One Muslim, Fatima Thompson, describes the penalty box at her mosque in Maryland as an overheated, dark back room. Another Muslim woman, Asra Nomani, tells me that at a major Washington D.C. mosque, the female section was in a trailer, where the voice of the imam (the prayer leader) came from a crackling speaker. "It was so humiliating I never went back," says Ms. Nomani, a former reporter for the Journal.

Now these Muslim feminists have had enough. Hoping to reform Islam by making it more women-friendly, Ms. Thompson—an American convert to Islam—has organized several "pray-ins" at mosques in the D.C. area. These include the Islamic Center of Washington and the Dar Al-Hijra Islamic Center in Falls Church, Va., a mosque attended by several of the 9/11 hijackers and the Fort Hood mass killer Maj. Nidal Hasan. Ms. Thompson's next pray-in target is a mosque in Washington.

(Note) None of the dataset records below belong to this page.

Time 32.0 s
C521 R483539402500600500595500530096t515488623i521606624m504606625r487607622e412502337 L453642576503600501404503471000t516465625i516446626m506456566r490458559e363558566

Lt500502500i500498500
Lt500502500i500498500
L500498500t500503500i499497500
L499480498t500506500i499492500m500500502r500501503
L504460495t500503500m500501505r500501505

Like the civil rights activists of the 1960s, whose "sit-ins" were part of a movement that ended racial segregation, Ms. Thompson hopes her peaceful pray-ins will help initiate a movement that ends overt sexism in Islam, despite the conventional wisdom that regards Islam and feminism as anathema. Her efforts come at a time when, as of a 2001 study, 66% of American mosques segregate men from women during prayer, an increase of 14% from 1994.

During the pray-ins, Ms. Nomani, Ms. Thompson, and several other women walk through the front door of the mosque—many require women to enter through a side or back door—and into the main hall. They then seat themselves behind the rows of men to pray.

The Muslim men get rattled. Ms. Nomani remembers one bearded man who "furrow[ed] his brows and scream[ed]… 'Sisters go over there!'"—indicating the dreaded penalty box. Ms. Nomani humorously refers to him as the mosque's "bouncer." At one pray-in, the women didn't budge when they were asked to move, and the service began with them praying with the men.

Though neither Ms. Thompson nor Ms. Nomani has been arrested, say, for trespassing, Ms. Nomani—who has been fighting sexism at her mosque in West Virginia for seven years—says she has received several death threats. Such violence-oriented intolerance, which in the West has become the public image of Islam, seems irreconcilably at odds with the moderate feminism of the pray-in group.

While people like Ms. Nomani work for reform, other women question whether it is possible. Ayaan Hirsi Ali, the Somali author of "Infidel" and a former-Muslim-turned-atheist, agrees with the Islamic feminists that a mosque is "an island of gender apartheid." To her, however, such practices represent Islam's essential sexism. Being a Muslim and a feminist, she told me, are inherently contradictory.

For her bold denunciations of Islam, Ms. Hirsi Ali lives under constant threats against her life by Muslim fanatics. But anyone who questions, even from within the faith, risks trouble, she says. "A single attempt to change things, to innovate, invites accusations of blasphemy" she notes, "because you're considered to be someone putting [yourself] on Allah's [God's] throne." Islam means submission. Muslims must submit to the Quran's God, not change him.

Yet, nowhere in the Quran does it say that women and men should be segregated during prayer. The Hadith, a large body of holy Islamic texts chronicling the life and attributed sayings of the Prophet Muhammad, notes that for women at prayer, the "best rows are the last rows." And even then, some scholars, like UCLA's Islamic law expert Khaled Abou El Fadl, don't see this as an admonition. After all, in the seventh century, at the Prophet's mosque, women did not pray behind a partition. And today in Islam's holiest spot, Mecca, women and men can pray side-by-side.

Still, there is an undeniable sexism that gnaws away at many Muslim communities—communities that center around the social space of the mosques. Whether the pray-in movement will encourage mosques to grant women more rights is yet to be determined. Until then, Ms. Thompson and Ms. Nomani are initiating a much-needed debate about the status of women in Islam.